MAGNETRON SPUTTERING
Magnetron sputtering is a powerful and widely used thin-film deposition technique that plays a significant role in various industries, from electronics to optics.
Magnetron sputtering gets its name from the magnetron—a device that uses magnetic fields to enhance the sputtering process. Inside the vacuum chamber, there are typically one or more circular cathodes (sputtering targets) made of the material to be deposited. The entire process unfolds within a vacuum chamber to eliminate any interference from external gases. The chamber is carefully controlled to create an environment conducive to thin film formation. The material to be deposited is in the form of a sputtering target. This target is bombarded with high-energy ions, typically generated from a plasma discharge. The ions knock atoms or molecules from the target material, creating a flux of particles. To create a plasma discharge, a low-pressure gas (typically argon) is introduced into the chamber. An electric field is then applied, ionizing the gas and forming a plasma. These ions are accelerated toward the sputtering target. The accelerated ions collide with the sputtering target with enough energy to dislodge atoms or molecules from the target material. This process is known as ion bombardment or sputtering.

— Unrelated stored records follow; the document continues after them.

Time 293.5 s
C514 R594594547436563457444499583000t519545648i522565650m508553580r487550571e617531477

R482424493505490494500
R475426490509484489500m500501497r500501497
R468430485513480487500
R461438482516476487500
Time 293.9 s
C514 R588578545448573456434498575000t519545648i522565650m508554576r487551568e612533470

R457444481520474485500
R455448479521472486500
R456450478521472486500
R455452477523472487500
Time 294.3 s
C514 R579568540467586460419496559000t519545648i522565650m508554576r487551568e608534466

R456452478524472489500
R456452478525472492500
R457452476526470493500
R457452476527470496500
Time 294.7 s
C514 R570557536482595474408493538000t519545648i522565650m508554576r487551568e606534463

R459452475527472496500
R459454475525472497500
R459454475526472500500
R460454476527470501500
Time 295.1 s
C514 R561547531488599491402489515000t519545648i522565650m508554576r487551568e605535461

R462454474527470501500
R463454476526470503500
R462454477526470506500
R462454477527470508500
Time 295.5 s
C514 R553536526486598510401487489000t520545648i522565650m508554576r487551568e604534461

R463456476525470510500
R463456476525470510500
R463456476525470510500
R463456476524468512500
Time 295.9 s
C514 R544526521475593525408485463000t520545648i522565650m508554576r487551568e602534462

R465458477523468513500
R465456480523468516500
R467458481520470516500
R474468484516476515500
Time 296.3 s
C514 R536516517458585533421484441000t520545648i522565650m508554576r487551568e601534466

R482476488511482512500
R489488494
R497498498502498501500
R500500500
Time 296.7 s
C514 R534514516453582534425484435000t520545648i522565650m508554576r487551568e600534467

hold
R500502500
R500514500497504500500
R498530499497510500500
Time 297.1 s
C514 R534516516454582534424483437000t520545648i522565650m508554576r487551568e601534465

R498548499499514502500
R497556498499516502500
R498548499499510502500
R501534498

The ejected material from the sputtering target condenses on a substrate, which is strategically placed within the chamber. The substrate can be varied depending on the application—glass, silicon, or other materials. The magnetic field created by the magnetron enhances the uniformity of the sputtering process. It extends the plasma region, ensuring a more even deposition on the substrate. By introducing reactive gases into the chamber, magnetron sputtering can be adapted for reactive deposition or reactive sputtering technique. This allows for the creation of compound thin films with different chemical compositions than the sputtering target.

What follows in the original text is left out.